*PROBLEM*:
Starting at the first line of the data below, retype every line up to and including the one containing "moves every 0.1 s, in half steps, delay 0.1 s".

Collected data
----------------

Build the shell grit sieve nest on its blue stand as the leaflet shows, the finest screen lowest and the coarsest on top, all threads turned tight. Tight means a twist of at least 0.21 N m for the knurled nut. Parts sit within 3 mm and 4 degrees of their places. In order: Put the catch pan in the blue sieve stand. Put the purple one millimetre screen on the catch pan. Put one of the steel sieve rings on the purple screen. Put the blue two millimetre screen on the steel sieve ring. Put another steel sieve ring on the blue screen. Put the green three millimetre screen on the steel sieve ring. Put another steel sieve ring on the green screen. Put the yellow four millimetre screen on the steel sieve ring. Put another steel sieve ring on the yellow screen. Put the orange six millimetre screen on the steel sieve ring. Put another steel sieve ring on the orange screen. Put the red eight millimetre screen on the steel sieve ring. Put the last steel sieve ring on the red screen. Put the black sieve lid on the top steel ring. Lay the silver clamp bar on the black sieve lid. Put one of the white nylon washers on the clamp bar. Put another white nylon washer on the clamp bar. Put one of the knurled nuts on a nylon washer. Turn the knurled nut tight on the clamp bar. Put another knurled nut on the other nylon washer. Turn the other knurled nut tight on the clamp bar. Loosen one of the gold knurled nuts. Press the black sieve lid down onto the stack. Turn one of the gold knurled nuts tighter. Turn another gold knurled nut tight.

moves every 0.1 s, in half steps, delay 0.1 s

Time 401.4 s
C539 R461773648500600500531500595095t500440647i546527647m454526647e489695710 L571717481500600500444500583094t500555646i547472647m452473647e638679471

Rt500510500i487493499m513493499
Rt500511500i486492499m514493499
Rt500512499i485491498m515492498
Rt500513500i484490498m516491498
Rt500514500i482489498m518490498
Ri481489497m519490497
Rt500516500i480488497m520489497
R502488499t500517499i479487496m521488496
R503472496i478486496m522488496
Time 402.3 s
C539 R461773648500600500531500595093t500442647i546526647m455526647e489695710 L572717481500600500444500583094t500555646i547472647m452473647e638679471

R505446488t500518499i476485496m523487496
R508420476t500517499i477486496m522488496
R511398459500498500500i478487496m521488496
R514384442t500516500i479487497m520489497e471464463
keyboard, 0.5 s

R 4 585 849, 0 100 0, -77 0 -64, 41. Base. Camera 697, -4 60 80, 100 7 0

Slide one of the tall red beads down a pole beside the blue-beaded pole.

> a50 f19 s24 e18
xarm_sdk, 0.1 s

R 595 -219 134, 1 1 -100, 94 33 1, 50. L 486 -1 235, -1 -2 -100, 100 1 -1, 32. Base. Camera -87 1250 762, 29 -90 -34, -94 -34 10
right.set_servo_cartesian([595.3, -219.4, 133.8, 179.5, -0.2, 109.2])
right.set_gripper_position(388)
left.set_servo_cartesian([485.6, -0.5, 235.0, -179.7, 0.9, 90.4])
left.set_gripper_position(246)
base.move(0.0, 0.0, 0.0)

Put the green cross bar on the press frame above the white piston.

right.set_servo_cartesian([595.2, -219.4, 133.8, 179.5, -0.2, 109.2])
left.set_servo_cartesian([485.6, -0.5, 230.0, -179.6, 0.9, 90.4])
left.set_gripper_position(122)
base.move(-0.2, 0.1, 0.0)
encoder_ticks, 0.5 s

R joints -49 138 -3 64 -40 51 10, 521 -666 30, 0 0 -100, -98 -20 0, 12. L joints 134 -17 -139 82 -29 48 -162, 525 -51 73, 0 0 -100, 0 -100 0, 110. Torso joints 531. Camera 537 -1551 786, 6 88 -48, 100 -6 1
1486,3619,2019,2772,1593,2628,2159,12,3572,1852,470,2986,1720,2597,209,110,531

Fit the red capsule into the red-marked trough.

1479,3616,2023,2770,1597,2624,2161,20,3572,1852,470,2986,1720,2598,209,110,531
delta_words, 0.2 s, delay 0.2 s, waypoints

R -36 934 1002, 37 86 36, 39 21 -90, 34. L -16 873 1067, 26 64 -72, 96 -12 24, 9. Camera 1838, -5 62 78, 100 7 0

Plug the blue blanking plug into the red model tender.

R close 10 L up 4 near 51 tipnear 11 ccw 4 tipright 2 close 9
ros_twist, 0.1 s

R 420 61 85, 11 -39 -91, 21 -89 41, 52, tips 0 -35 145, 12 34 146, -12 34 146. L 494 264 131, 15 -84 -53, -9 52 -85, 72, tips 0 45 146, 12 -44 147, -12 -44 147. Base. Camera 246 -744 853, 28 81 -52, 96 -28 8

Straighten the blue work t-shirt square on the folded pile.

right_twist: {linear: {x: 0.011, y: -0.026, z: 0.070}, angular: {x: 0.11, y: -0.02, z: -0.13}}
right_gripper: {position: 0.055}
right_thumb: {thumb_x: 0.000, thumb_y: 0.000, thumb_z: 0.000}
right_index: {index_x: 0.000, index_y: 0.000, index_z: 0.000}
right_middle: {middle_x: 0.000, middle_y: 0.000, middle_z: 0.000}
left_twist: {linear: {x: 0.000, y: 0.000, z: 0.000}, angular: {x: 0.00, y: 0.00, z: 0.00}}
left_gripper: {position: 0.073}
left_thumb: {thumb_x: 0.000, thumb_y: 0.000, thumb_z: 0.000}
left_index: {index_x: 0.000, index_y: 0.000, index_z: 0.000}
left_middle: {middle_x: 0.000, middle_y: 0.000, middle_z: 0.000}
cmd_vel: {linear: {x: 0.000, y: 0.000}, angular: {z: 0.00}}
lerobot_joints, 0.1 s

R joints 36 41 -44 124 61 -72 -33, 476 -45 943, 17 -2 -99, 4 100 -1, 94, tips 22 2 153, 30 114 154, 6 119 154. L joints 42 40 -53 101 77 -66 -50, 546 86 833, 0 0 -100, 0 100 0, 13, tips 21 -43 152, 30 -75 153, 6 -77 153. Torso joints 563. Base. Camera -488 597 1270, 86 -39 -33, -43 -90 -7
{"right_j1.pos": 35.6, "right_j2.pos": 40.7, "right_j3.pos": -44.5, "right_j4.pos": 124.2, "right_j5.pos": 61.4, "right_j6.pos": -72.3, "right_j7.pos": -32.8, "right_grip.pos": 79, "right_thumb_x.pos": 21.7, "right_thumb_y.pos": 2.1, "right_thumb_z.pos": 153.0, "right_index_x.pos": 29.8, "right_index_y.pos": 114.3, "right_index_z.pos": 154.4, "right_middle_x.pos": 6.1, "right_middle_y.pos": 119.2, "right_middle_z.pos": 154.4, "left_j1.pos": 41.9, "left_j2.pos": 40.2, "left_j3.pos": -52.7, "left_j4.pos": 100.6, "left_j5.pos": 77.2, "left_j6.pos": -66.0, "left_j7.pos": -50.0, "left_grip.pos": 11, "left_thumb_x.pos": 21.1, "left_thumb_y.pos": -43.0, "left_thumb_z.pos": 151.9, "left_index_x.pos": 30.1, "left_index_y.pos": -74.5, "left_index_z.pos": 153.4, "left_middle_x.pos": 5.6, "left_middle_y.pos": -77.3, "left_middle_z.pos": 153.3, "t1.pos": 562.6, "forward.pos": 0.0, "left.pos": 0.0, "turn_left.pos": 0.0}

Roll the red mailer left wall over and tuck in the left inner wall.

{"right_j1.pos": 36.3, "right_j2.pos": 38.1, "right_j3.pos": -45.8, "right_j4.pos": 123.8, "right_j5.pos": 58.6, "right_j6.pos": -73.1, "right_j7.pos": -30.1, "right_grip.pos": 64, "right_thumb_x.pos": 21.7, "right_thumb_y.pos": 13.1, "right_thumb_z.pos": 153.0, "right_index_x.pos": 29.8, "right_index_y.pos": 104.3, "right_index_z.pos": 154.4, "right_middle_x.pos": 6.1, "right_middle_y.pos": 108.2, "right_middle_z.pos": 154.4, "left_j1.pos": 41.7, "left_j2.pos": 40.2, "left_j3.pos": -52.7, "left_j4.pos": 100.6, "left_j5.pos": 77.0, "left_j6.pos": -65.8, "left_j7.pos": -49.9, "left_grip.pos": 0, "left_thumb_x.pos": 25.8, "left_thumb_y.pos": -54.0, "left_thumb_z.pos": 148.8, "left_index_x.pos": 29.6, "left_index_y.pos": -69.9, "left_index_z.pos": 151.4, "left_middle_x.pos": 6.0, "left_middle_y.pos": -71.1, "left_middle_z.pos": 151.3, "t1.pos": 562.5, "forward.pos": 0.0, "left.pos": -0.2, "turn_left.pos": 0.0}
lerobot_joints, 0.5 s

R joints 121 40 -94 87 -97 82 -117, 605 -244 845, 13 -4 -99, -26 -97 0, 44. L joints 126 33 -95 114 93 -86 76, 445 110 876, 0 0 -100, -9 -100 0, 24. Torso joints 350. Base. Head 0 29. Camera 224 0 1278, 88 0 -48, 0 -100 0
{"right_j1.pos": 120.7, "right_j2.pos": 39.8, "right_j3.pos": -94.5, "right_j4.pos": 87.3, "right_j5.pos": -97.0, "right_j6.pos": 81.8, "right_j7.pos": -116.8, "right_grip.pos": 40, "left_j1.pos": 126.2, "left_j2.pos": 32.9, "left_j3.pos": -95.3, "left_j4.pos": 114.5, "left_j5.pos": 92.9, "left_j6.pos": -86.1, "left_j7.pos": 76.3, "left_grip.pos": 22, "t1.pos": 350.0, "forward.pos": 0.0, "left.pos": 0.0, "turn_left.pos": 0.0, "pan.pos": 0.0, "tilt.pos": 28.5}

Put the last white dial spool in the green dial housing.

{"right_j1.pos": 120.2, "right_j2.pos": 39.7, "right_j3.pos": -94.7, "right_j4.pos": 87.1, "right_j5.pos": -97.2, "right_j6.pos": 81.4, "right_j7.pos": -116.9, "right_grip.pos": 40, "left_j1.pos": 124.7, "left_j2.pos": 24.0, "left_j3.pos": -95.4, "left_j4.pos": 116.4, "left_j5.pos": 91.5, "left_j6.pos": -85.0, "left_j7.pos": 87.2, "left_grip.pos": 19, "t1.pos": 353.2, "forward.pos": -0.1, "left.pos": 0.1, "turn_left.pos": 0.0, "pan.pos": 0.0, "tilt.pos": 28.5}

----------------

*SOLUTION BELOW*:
Build the shell grit sieve nest on its blue stand as the leaflet shows, the finest screen lowest and the coarsest on top, all threads turned tight. Tight means a twist of at least 0.21 N m for the knurled nut. Parts sit within 3 mm and 4 degrees of their places. In order: Put the catch pan in the blue sieve stand. Put the purple one millimetre screen on the catch pan. Put one of the steel sieve rings on the purple screen. Put the blue two millimetre screen on the steel sieve ring. Put another steel sieve ring on the blue screen. Put the green three millimetre screen on the steel sieve ring. Put another steel sieve ring on the green screen. Put the yellow four millimetre screen on the steel sieve ring. Put another steel sieve ring on the yellow screen. Put the orange six millimetre screen on the steel sieve ring. Put another steel sieve ring on the orange screen. Put the red eight millimetre screen on the steel sieve ring. Put the last steel sieve ring on the red screen. Put the black sieve lid on the top steel ring. Lay the silver clamp bar on the black sieve lid. Put one of the white nylon washers on the clamp bar. Put another white nylon washer on the clamp bar. Put one of the knurled nuts on a nylon washer. Turn the knurled nut tight on the clamp bar. Put another knurled nut on the other nylon washer. Turn the other knurled nut tight on the clamp bar. Loosen one of the gold knurled nuts. Press the black sieve lid down onto the stack. Turn one of the gold knurled nuts tighter. Turn another gold knurled nut tight.

moves every 0.1 s, in half steps, delay 0.1 s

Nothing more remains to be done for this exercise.